[mercury-users] Mercury and imperative programming
Don Smith
dsmith at cs.waikato.ac.nz
Thu Apr 29 08:09:16 AEST 1999
Hello,
Mercury already allows side-effecting I/O at the uniquely-moded, deterministic
top-level of control. And it also allows destructive update, both at the
uniquely moded top-level and in mostly uniquely-moded nondeterministic code.
Why not, then, support full-blown imperative-style programming, with familiar
imperative syntax (e.g., x:= x+1, array[i]:= x, WHILE loops, and FOR statements)
in these contexts? This would greatly increase the marketability of Mercury.

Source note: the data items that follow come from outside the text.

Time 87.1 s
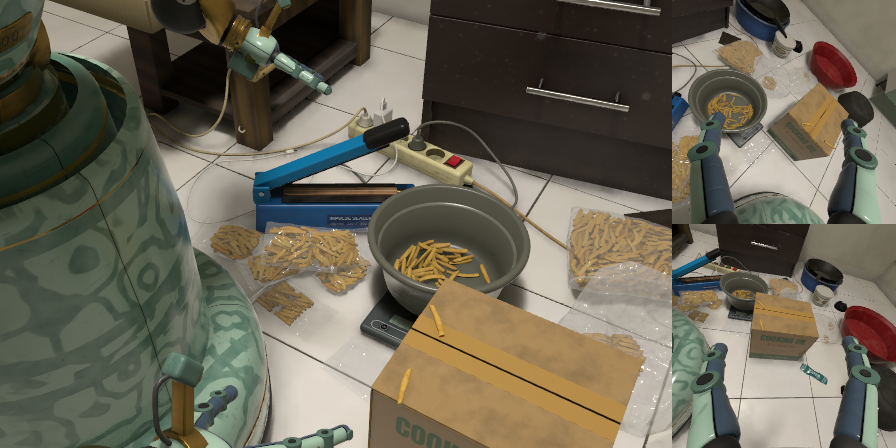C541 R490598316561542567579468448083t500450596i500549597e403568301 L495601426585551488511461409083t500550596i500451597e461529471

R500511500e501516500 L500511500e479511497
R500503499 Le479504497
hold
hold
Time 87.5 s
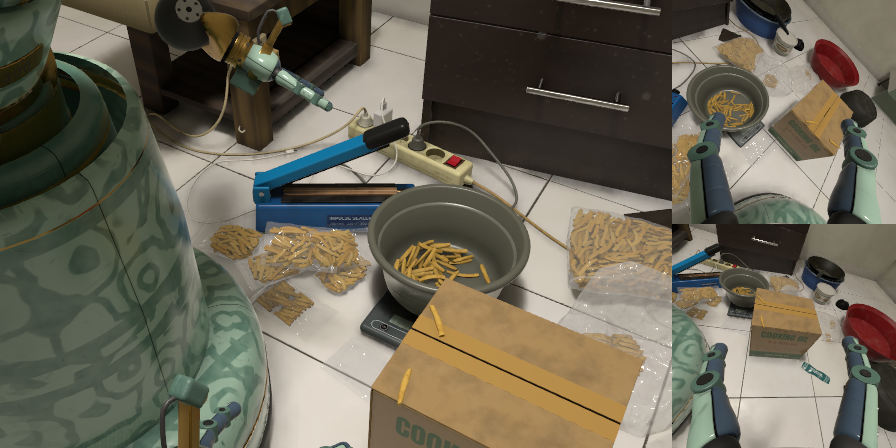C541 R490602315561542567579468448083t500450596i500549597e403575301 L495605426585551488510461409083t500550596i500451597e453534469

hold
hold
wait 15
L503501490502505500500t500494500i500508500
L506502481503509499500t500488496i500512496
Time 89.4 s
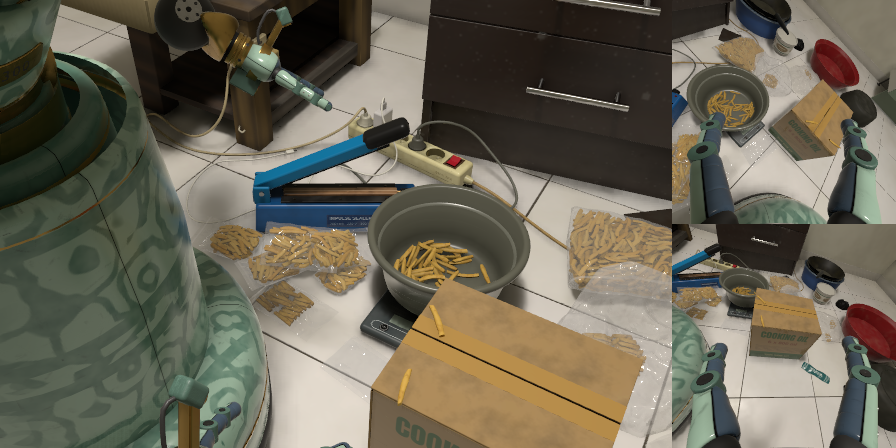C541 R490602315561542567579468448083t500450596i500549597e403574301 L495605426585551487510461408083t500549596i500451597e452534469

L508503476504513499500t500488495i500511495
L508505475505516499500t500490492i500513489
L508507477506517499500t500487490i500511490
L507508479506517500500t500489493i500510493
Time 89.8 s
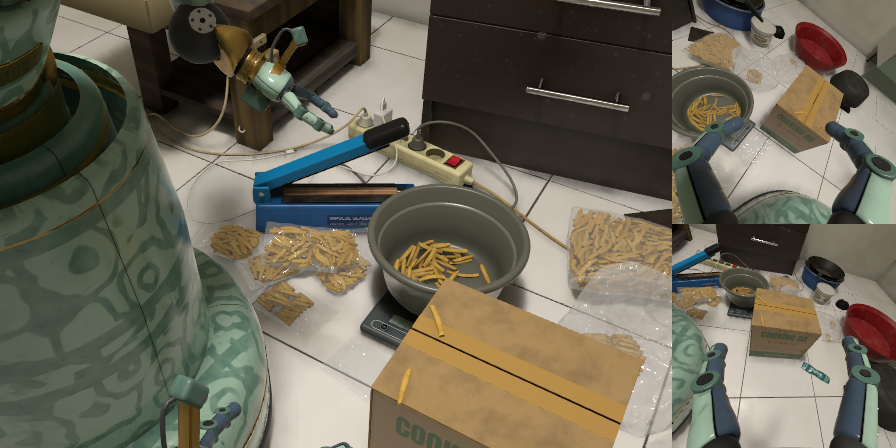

I think declarative programmers need to get away from the puritanical idea
that assignment and side effects are somehow impure and dirty. These
features have their legitimate uses and their own respectable semantics (e.g.,
bisimulation and predicate transformers). In any case, Mercury already allows
side effects. I'm mostly suggesting you make the syntax more familiar. It would be
really neat if Mercury allowed both imperative and declarative code, while at the
same cleanly separating the two worlds.
Another advantage would be that one could then use Mercury as a nondeterministic
imperative langyage (like C with backtracking). Compare: Siskind's Screamer
(nondeterministic Scheme).
Thinking aloud ....
Don (dsmith at cs.waikato.ac.nz)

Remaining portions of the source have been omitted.